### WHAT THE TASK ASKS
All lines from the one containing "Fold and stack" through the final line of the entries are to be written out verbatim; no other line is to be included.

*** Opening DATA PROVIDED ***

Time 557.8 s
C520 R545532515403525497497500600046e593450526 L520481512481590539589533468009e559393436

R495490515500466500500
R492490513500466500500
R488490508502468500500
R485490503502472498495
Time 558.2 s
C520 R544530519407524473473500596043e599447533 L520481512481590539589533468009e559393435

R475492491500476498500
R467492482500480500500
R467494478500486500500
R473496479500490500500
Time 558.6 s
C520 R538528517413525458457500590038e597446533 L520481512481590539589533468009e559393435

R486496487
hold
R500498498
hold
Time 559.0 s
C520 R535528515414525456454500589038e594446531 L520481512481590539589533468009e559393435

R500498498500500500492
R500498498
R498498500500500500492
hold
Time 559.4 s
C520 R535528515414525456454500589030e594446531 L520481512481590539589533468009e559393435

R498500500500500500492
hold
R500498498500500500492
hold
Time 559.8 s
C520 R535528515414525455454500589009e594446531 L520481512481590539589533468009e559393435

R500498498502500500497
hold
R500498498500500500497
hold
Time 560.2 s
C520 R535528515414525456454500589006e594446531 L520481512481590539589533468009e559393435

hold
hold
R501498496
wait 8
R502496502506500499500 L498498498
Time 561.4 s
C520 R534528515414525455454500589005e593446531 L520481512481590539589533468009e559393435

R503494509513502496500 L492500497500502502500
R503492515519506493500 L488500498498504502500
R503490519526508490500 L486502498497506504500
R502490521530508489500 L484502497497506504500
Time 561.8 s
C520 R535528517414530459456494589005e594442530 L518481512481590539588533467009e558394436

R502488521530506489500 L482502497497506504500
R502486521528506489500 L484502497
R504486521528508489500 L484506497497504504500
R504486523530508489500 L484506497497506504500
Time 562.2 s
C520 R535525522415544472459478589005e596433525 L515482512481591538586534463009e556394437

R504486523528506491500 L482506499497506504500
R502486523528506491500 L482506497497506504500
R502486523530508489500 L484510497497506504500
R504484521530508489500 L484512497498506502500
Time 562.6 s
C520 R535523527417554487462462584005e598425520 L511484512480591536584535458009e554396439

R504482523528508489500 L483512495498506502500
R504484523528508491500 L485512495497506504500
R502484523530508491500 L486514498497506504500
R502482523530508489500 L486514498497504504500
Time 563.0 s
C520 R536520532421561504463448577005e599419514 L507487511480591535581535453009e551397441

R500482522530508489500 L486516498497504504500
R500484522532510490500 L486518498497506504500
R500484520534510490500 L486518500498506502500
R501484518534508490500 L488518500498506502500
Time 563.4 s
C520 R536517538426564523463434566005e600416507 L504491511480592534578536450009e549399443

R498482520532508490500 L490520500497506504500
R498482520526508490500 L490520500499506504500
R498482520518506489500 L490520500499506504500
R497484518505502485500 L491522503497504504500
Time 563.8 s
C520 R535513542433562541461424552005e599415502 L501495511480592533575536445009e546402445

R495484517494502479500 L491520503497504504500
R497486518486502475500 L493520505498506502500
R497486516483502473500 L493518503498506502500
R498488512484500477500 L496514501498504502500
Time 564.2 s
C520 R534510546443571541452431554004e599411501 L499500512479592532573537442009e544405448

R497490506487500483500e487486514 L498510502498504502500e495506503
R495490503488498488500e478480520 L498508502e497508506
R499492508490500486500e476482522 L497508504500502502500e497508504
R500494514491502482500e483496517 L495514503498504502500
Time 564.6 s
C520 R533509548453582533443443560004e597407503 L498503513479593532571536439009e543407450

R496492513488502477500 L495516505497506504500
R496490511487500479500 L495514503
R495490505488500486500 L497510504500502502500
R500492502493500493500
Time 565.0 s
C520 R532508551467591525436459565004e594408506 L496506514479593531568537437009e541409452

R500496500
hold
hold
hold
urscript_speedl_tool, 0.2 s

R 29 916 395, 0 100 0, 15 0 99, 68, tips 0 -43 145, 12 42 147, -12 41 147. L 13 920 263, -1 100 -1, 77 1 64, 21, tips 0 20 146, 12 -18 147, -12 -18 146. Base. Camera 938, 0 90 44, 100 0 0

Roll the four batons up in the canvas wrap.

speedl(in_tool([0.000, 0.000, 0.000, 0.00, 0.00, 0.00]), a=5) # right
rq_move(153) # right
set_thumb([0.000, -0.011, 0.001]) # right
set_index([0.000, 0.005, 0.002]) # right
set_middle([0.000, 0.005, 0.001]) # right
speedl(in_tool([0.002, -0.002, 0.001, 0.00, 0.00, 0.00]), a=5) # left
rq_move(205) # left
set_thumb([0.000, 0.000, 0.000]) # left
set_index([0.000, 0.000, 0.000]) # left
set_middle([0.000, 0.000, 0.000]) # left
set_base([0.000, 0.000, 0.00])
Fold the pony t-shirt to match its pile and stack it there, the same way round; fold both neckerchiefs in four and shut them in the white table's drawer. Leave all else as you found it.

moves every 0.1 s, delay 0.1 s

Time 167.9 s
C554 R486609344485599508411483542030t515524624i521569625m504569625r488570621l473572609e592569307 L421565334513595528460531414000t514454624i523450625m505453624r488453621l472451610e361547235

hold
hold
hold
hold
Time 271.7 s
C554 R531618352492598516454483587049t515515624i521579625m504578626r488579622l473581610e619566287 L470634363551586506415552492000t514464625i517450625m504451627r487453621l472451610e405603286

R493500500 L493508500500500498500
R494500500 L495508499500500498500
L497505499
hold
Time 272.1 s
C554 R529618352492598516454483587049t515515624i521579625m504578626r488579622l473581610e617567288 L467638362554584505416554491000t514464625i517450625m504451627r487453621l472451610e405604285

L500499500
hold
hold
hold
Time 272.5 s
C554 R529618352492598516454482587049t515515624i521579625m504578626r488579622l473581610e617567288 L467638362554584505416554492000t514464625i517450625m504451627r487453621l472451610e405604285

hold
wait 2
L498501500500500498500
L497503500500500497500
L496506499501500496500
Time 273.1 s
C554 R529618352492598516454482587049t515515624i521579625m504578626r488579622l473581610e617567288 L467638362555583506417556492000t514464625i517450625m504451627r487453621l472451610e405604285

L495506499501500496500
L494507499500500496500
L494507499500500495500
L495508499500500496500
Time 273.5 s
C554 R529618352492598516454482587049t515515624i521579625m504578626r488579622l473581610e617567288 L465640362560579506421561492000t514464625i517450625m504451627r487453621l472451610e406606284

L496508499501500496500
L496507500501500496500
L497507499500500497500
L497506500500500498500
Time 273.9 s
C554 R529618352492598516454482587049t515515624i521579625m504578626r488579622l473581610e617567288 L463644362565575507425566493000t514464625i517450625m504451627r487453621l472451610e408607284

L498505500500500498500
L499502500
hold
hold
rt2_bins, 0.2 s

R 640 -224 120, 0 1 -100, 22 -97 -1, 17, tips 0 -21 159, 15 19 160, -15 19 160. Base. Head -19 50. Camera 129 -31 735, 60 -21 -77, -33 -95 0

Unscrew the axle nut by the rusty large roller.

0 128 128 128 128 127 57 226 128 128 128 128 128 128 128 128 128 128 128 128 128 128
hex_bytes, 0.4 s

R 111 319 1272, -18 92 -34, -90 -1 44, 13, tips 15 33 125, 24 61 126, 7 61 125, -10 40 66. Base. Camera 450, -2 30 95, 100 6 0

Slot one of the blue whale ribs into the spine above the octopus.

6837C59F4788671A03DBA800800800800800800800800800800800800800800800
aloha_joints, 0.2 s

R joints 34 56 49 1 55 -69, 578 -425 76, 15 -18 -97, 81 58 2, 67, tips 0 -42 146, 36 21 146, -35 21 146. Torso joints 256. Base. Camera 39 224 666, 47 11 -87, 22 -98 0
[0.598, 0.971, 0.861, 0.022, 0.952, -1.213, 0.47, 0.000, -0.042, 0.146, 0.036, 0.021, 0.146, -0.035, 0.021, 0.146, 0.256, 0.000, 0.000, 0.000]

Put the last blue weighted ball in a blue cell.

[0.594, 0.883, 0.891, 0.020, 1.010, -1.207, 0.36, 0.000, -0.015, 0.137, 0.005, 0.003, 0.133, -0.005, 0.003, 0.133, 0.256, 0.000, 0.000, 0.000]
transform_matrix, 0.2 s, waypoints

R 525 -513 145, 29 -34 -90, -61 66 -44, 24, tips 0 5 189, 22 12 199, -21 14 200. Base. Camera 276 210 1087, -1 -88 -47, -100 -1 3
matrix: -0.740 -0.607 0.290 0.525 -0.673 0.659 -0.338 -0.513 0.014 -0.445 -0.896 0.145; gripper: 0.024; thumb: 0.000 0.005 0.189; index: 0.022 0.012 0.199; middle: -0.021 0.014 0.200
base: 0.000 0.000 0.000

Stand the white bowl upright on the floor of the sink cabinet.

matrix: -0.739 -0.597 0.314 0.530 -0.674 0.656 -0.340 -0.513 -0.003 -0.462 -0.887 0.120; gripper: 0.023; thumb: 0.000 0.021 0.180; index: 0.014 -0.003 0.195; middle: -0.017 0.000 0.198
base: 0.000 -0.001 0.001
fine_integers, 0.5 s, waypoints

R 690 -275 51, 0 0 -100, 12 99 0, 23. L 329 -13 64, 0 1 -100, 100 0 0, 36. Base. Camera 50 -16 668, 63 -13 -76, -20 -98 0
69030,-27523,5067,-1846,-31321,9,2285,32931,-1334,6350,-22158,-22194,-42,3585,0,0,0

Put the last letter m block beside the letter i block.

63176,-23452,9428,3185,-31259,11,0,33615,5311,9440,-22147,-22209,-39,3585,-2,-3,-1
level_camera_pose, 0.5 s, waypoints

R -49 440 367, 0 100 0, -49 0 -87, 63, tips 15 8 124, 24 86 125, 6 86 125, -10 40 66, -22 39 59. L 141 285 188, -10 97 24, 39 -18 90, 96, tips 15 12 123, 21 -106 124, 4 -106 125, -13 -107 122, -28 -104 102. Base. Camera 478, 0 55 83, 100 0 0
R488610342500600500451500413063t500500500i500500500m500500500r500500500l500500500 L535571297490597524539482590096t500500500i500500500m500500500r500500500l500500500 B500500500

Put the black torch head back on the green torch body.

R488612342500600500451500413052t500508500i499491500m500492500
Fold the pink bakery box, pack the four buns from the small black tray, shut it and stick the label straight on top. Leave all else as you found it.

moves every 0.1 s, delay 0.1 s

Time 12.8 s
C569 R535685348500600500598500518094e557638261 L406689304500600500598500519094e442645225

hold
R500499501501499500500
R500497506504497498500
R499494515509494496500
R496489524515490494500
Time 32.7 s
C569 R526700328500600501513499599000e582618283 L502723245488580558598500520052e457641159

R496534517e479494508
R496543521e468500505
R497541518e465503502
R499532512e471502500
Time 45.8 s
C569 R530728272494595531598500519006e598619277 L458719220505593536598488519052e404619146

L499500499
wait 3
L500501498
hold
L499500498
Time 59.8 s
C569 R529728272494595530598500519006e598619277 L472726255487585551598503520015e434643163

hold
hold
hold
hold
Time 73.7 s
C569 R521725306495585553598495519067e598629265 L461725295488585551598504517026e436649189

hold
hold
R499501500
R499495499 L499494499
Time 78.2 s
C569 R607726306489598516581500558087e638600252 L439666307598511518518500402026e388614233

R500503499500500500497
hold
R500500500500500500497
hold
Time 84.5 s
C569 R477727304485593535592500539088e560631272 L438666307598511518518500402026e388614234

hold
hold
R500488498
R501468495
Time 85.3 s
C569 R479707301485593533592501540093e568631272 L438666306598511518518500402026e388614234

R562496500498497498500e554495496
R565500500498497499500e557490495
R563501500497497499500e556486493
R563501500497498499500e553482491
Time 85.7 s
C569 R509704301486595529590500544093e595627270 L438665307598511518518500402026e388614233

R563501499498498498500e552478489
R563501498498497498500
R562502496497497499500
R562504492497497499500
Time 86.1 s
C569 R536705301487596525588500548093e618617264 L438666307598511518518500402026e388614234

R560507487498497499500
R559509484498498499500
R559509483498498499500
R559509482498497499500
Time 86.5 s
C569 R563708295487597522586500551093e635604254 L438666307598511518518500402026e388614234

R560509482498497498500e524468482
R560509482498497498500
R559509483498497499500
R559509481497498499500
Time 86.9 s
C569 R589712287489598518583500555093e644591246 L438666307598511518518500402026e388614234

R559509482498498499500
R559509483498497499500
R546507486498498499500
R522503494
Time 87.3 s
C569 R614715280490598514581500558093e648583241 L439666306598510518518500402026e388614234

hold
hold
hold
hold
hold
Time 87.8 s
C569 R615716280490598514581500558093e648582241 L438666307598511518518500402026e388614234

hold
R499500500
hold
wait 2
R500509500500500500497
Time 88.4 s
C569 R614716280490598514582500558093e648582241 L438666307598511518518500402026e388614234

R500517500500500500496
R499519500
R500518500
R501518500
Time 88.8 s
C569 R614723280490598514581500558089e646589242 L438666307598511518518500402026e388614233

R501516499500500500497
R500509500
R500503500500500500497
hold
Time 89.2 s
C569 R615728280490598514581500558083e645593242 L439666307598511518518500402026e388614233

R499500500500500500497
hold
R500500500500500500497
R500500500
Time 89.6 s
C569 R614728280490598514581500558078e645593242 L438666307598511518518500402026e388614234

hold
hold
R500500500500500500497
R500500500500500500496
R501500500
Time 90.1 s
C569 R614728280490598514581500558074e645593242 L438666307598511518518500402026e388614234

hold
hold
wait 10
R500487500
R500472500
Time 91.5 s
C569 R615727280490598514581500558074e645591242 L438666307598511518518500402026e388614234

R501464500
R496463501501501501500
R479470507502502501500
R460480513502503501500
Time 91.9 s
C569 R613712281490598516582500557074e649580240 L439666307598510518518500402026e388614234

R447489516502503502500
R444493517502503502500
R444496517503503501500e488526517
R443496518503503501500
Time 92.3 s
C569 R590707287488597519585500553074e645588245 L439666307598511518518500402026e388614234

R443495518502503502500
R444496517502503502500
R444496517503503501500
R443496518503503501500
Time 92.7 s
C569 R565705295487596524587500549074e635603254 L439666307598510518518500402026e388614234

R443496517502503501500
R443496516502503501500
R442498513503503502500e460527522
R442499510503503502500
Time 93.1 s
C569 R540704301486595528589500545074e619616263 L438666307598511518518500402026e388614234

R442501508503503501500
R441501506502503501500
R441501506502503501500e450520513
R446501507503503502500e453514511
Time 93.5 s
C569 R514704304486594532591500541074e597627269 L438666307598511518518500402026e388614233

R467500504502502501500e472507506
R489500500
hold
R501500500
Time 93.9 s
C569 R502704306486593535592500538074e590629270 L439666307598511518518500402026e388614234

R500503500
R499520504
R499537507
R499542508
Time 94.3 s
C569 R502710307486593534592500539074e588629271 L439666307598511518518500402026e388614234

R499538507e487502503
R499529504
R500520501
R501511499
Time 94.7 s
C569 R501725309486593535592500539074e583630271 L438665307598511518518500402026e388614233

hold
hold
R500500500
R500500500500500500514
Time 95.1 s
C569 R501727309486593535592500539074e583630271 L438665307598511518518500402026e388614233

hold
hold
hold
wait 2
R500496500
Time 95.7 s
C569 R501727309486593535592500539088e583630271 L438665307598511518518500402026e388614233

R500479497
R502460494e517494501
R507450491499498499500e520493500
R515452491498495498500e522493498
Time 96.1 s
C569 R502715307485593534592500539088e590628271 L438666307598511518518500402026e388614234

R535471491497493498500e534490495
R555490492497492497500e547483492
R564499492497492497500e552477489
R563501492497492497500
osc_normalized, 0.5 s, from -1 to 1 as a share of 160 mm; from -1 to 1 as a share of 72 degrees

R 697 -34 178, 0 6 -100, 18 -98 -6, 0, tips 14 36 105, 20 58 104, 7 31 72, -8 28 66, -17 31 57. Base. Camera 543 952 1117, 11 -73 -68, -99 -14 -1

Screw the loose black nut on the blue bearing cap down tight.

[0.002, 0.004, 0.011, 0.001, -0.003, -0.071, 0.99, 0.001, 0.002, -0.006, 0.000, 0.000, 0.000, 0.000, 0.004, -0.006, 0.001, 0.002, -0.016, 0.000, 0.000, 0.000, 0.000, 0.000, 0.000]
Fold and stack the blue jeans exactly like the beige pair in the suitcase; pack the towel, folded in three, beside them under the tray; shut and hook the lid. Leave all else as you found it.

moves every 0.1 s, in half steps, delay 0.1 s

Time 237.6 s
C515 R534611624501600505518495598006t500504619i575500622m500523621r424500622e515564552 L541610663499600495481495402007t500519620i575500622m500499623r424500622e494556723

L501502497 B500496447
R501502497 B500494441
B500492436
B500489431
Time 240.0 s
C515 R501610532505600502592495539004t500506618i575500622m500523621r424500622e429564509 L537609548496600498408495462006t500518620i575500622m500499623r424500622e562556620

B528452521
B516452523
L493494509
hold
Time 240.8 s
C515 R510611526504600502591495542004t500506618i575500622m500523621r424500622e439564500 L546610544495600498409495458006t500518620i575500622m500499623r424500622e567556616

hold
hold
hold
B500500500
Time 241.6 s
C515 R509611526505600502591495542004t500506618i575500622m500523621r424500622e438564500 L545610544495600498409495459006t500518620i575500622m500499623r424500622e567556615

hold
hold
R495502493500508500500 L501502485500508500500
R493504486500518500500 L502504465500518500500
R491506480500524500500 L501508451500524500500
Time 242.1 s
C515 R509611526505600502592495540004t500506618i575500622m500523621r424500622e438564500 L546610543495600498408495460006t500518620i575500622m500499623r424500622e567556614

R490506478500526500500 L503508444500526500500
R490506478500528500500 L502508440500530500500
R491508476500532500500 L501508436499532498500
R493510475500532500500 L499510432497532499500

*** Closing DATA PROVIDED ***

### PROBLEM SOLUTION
Fold and stack the blue jeans exactly like the beige pair in the suitcase; pack the towel, folded in three, beside them under the tray; shut and hook the lid. Leave all else as you found it.

moves every 0.1 s, in half steps, delay 0.1 s

Time 237.6 s
C515 R534611624501600505518495598006t500504619i575500622m500523621r424500622e515564552 L541610663499600495481495402007t500519620i575500622m500499623r424500622e494556723

L501502497 B500496447
R501502497 B500494441
B500492436
B500489431
Time 240.0 s
C515 R501610532505600502592495539004t500506618i575500622m500523621r424500622e429564509 L537609548496600498408495462006t500518620i575500622m500499623r424500622e562556620

B528452521
B516452523
L493494509
hold
Time 240.8 s
C515 R510611526504600502591495542004t500506618i575500622m500523621r424500622e439564500 L546610544495600498409495458006t500518620i575500622m500499623r424500622e567556616

hold
hold
hold
B500500500
Time 241.6 s
C515 R509611526505600502591495542004t500506618i575500622m500523621r424500622e438564500 L545610544495600498409495459006t500518620i575500622m500499623r424500622e567556615

hold
hold
R495502493500508500500 L501502485500508500500
R493504486500518500500 L502504465500518500500
R491506480500524500500 L501508451500524500500
Time 242.1 s
C515 R509611526505600502592495540004t500506618i575500622m500523621r424500622e438564500 L546610543495600498408495460006t500518620i575500622m500499623r424500622e567556614

R490506478500526500500 L503508444500526500500
R490506478500528500500 L502508440500530500500
R491508476500532500500 L501508436499532498500
R493510475500532500500 L499510432497532499500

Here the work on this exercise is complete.